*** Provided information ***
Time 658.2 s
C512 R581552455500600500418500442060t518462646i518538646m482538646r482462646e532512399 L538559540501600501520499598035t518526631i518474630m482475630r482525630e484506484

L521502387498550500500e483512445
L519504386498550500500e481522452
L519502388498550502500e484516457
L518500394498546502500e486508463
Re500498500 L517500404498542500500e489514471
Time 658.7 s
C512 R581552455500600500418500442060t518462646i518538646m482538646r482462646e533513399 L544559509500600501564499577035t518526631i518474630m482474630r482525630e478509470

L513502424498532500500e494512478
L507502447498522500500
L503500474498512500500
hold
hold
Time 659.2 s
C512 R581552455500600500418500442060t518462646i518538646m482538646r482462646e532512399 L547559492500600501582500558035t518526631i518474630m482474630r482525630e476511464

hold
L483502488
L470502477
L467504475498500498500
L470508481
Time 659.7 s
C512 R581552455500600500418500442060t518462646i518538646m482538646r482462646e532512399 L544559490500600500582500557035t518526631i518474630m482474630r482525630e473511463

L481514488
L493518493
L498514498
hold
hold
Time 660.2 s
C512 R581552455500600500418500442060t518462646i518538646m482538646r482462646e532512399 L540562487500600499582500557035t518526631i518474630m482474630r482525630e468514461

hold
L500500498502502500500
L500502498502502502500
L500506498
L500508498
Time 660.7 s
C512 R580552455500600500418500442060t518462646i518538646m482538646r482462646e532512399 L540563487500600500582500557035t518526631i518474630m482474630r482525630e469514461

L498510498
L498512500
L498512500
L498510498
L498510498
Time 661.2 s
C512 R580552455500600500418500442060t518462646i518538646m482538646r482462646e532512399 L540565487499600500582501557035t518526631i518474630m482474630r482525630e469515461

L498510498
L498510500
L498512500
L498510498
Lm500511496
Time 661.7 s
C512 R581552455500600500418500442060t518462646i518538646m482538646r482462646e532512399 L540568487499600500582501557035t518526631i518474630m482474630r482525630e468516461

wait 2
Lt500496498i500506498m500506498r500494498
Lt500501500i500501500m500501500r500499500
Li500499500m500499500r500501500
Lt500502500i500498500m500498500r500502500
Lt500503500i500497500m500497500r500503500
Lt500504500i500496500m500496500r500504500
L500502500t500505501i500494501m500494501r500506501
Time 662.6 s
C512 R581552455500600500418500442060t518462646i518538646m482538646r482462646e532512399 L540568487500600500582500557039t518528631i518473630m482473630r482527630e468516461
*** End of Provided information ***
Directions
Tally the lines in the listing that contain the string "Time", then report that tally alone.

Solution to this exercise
9